目的がはっきりしたプロジェクトがもたらすもの

これまで見てきたとおり、本来システム開発のプロジェクトマネジメントとは狭い意味での開発現場の進捗管理だけを指すものではありません。
プロジェクトが正しい方向を向いているかどうかを常に「目的」に照らし合わせて、システムのQCDの高レベルな達成を実現していくことが重要です。
QCDの達成がプロジェクト管理の基本となっている場合には、関係者にとって下記のような価値をもたらしてくれます。

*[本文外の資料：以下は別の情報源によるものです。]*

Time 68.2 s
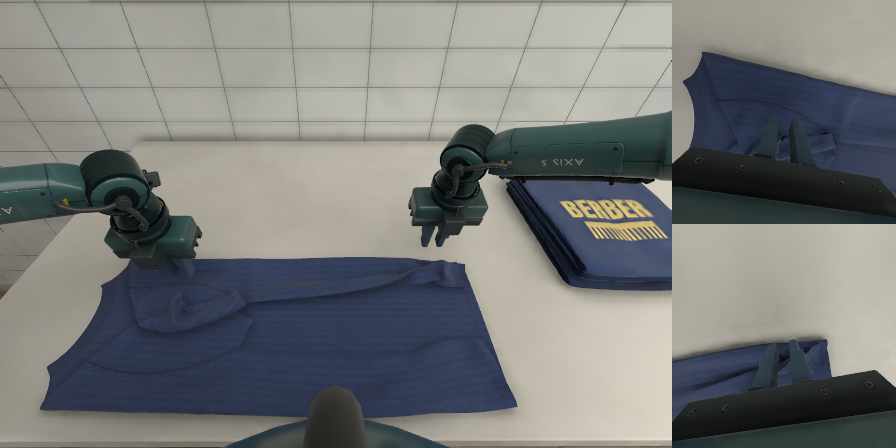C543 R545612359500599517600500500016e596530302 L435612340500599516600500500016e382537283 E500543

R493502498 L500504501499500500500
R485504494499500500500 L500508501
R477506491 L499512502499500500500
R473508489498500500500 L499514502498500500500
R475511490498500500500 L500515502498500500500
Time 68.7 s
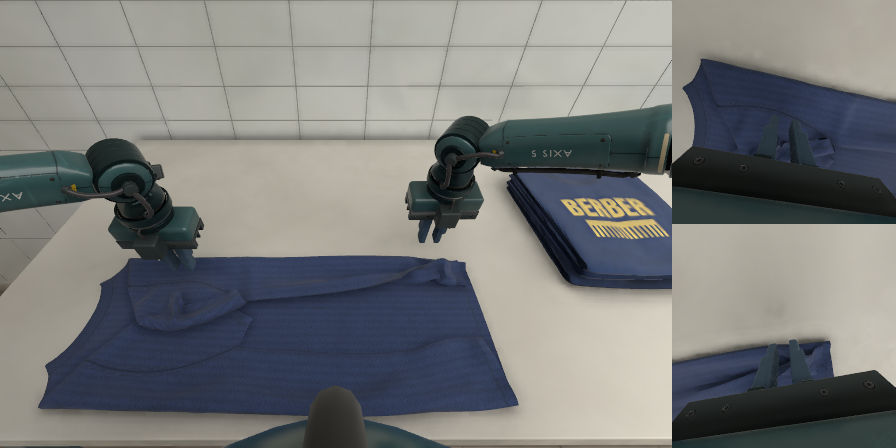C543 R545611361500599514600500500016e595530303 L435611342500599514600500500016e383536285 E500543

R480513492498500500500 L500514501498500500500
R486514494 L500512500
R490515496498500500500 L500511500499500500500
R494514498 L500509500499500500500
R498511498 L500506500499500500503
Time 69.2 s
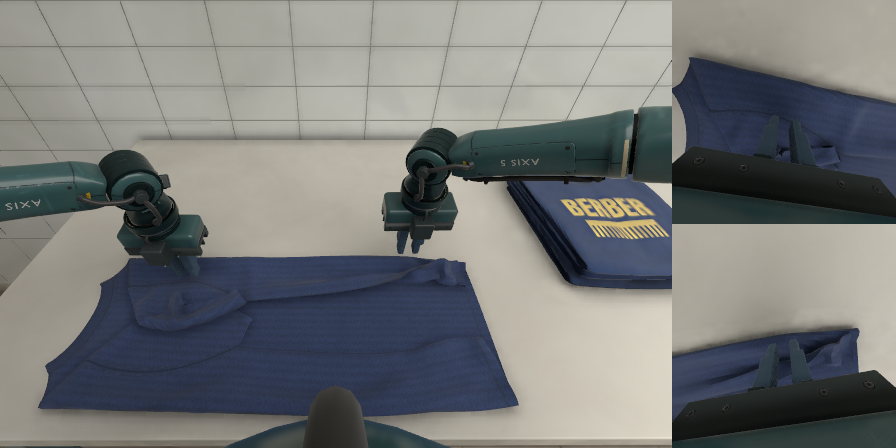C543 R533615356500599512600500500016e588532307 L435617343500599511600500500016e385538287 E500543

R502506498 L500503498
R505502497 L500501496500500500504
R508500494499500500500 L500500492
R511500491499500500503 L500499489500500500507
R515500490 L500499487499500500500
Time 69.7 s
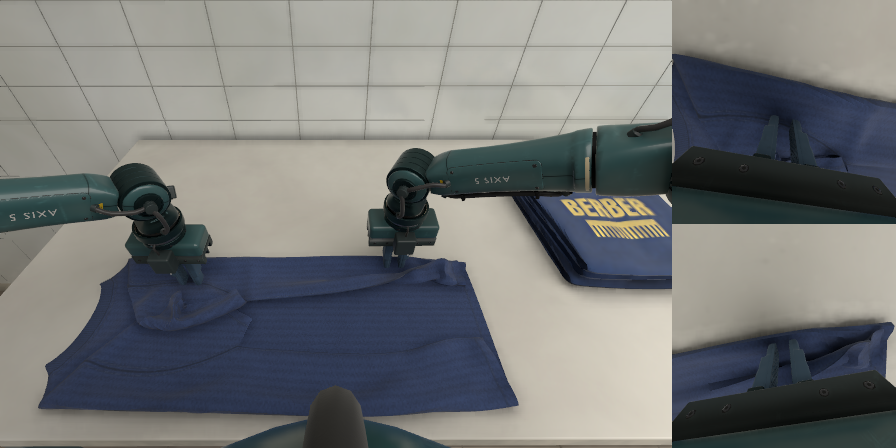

経営者にとって、目的のはっきりしたプロジェクトがもたらす効能
  • 無駄を排除した効率的な費用対効果の高いプロジェクトが実現できる
  • 単に業務の効率化だけでなく、抜本的なBPR推進のチャンスとなる
  • 競合他社の動向や市場変化を整理し、IT投資を進めていく上での大きな戦略を実現することができる
発注担当者にとって、目的のはっきりしたプロジェクトがもたらす効能
  • 日常業務の改善ポイントを洗い出すことができる
  • 部署を横断して業務推進の問題点を確認できる
  • 日常業務の改善だけでは達成することのできない抜本的なBPR推進のチャンスとなる
開発者にとって、目的のはっきりしたプロジェクトがもたらす効能
  • 追加仕様、仕様変更で悩まされることが少なくなる
  • 要求仕様が明確化されてプログラム設計の見通しがよくなる
  • スケジュールを組みやすくなる

目的を明確化してシステム開発プロジェクトを成功に導くためにやること

以上、システム開発のスタート前からゴールまで常にプロジェクトの「目的」を意識することによってもたらされるさまざまなメリットについて整理しました。
また併せて、「目的」が忘れられてしまったプロジェクトでどんなネガティブなことが起きるかについても解説しましたが、この記事で例に出した「品質の低下」「工数の増大による追加コスト」「納期の遅れ」などは、システム開発においては決して珍しい話ではありません。
さすがに訴訟問題が常態化しているようなシステム会社は少ないとは言え、QCDの達成に失敗しているプロジェクトはたくさんあります。

その原因の1つは、この記事で取り上げた訴訟例のように、発注側でプロジェクトの目的を曖昧かつ抽象的なまま、要件定義工程を通過させてしまって気が付かないでいるということにあります。

また、もう1つの大きな原因としては、本来、訴訟事例のような要求定義ではきちんとした開発設計図もかけないはずなのに、そのままコーディングなどの作業に移行してしまう開発会社のいいかげんさがあります。

つまり、システム開発において、目的を明確化してプロジェクトのQCDを高めることの大切さを認識した発注者がやるべきことは、実際の開発前から、開発、開発終了後の運用保守の段階まで、常にプロジェクトの「目的」をしっかりと認識している信頼のおける開発会社をパートナーとして選ぶことです。

残念ながらすべての開発会社が、そうした認識を持っているわけではありません。
そうした評価の部分は、システム開発会社のホームページやパンフレットからはなかなか読み取れないものです。